Yuri Pelz Gossmann
Yuri Pelz Gossmann

Reputation: 51

Correct encoding for unicodePwd in Active Directory

Putting it shortly, what is the right character encoding for the unicodePwd attribute in Active Directory? UCS-2? UTF-16? Is there any reason to choose UTF-16 over UCS-2?

Now, explaining a bit:

I was having trouble setting the unicodePwd attribute in Active Directory using PHP's ldap_mod_replace(), until I (sort of) found out the right format for it, which is enclosed in double quotes and encoded in UCS-2/UTF-16 Little Endian (and also base64 encoded, in the case of putting it in a LDIF file).

While the underlying problem was solved, I could not get my head around the fact I kept seeing both encodings being mentioned as correct around the internet.

I am being very pedantic here, but is anyone able to point the right character encoding?

Upvotes: 2

Views: 3063

Answers (2)

Robert Rossmann
Robert Rossmann

Reputation: 12129

The correct character encoding is UTF-16LE. Additionally, the password must be enclosed in double quotation marks. I am not sure where the UCS-2 encoding was mentioned, never seen it personally.

Example

User's password: test
Quoted password: "test"
UTF-16LE representation:

0x22 "
0x00
0x74 t
0x00
0x65 e
0x00
0x73 s
0x00
0x74 t
0x00
0x22 "
0x00

Further details may be found on MSDN.

Upvotes: 1

Yuri Pelz Gossmann
Yuri Pelz Gossmann

Reputation: 51

tl;dr Use UTF-16LE instead of UCS-2LE

Answering my own question: All I had to do was try to set a password in UTF-16 containing a 4 bytes character, intended to see whether such character would be correctly recognized and accepted in a password when trying to logon.
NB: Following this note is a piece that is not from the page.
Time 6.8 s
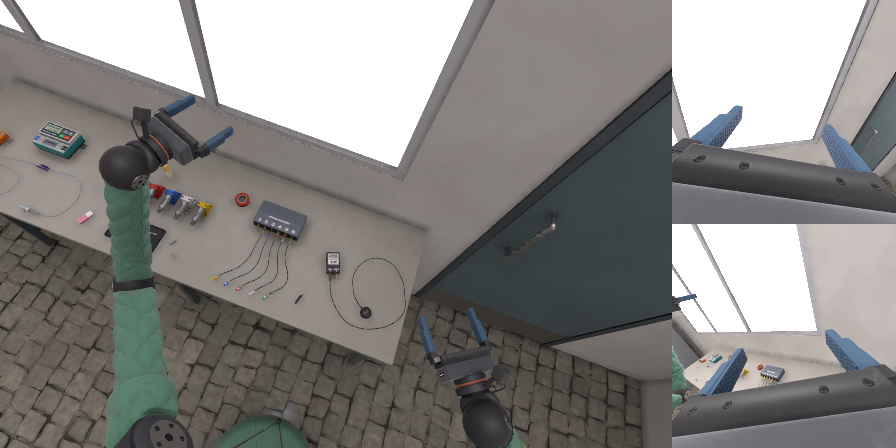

In order to do so, I put in the middle of an ordinary password a rather strange (to me) japanese character, tried to set the password and looked at the reaction.

Turns out, it did accept the ldap_mod_replace() call with the awkward password. Not only that, it accepted when I tried to logon using the password I had just set with the japanese character in the middle.

In conclusion, (if I am not mistaken) this goes to show that Active Directory's unicodePwd attribute not only accepts UTF-16 characters otherwise not present in UCS-2, it also behaves as it should when a password contains a 4 bytes in length character.